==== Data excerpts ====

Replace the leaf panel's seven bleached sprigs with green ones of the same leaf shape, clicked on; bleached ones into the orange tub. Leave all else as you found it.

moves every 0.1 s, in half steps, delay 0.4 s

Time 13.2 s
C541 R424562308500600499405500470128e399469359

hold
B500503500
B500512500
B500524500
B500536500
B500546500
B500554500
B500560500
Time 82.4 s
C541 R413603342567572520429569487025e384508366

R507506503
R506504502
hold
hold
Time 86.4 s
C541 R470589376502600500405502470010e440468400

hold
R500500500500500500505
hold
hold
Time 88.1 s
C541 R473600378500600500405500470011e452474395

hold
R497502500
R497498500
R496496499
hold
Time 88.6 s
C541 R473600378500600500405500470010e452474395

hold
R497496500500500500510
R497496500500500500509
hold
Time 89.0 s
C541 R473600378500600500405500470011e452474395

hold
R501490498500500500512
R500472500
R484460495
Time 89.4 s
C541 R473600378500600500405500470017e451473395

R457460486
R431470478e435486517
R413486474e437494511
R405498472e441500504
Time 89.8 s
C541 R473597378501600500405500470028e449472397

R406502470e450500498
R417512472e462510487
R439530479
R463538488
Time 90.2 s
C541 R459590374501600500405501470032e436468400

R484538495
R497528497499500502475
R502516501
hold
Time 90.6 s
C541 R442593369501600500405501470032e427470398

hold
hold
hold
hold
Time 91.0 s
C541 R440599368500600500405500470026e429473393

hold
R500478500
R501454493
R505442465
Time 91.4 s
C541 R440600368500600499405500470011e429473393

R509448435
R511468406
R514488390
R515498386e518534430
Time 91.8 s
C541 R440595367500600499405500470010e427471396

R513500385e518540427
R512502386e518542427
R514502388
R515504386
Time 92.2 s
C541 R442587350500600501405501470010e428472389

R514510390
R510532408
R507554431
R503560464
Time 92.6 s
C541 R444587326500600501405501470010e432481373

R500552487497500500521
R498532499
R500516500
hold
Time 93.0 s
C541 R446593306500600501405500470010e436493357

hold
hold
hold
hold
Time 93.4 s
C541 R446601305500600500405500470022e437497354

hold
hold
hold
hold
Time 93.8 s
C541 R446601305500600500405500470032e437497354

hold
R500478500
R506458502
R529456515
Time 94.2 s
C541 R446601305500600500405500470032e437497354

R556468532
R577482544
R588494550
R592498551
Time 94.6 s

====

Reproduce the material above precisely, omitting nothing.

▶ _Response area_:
Replace the leaf panel's seven bleached sprigs with green ones of the same leaf shape, clicked on; bleached ones into the orange tub. Leave all else as you found it.

moves every 0.1 s, in half steps, delay 0.4 s

Time 13.2 s
C541 R424562308500600499405500470128e399469359

hold
B500503500
B500512500
B500524500
B500536500
B500546500
B500554500
B500560500
Time 82.4 s
C541 R413603342567572520429569487025e384508366

R507506503
R506504502
hold
hold
Time 86.4 s
C541 R470589376502600500405502470010e440468400

hold
R500500500500500500505
hold
hold
Time 88.1 s
C541 R473600378500600500405500470011e452474395

hold
R497502500
R497498500
R496496499
hold
Time 88.6 s
C541 R473600378500600500405500470010e452474395

hold
R497496500500500500510
R497496500500500500509
hold
Time 89.0 s
C541 R473600378500600500405500470011e452474395

hold
R501490498500500500512
R500472500
R484460495
Time 89.4 s
C541 R473600378500600500405500470017e451473395

R457460486
R431470478e435486517
R413486474e437494511
R405498472e441500504
Time 89.8 s
C541 R473597378501600500405500470028e449472397

R406502470e450500498
R417512472e462510487
R439530479
R463538488
Time 90.2 s
C541 R459590374501600500405501470032e436468400

R484538495
R497528497499500502475
R502516501
hold
Time 90.6 s
C541 R442593369501600500405501470032e427470398

hold
hold
hold
hold
Time 91.0 s
C541 R440599368500600500405500470026e429473393

hold
R500478500
R501454493
R505442465
Time 91.4 s
C541 R440600368500600499405500470011e429473393

R509448435
R511468406
R514488390
R515498386e518534430
Time 91.8 s
C541 R440595367500600499405500470010e427471396

R513500385e518540427
R512502386e518542427
R514502388
R515504386
Time 92.2 s
C541 R442587350500600501405501470010e428472389

R514510390
R510532408
R507554431
R503560464
Time 92.6 s
C541 R444587326500600501405501470010e432481373

R500552487497500500521
R498532499
R500516500
hold
Time 93.0 s
C541 R446593306500600501405500470010e436493357

hold
hold
hold
hold
Time 93.4 s
C541 R446601305500600500405500470022e437497354

hold
hold
hold
hold
Time 93.8 s
C541 R446601305500600500405500470032e437497354

hold
R500478500
R506458502
R529456515
Time 94.2 s
C541 R446601305500600500405500470032e437497354

R556468532
R577482544
R588494550
R592498551
Time 94.6 s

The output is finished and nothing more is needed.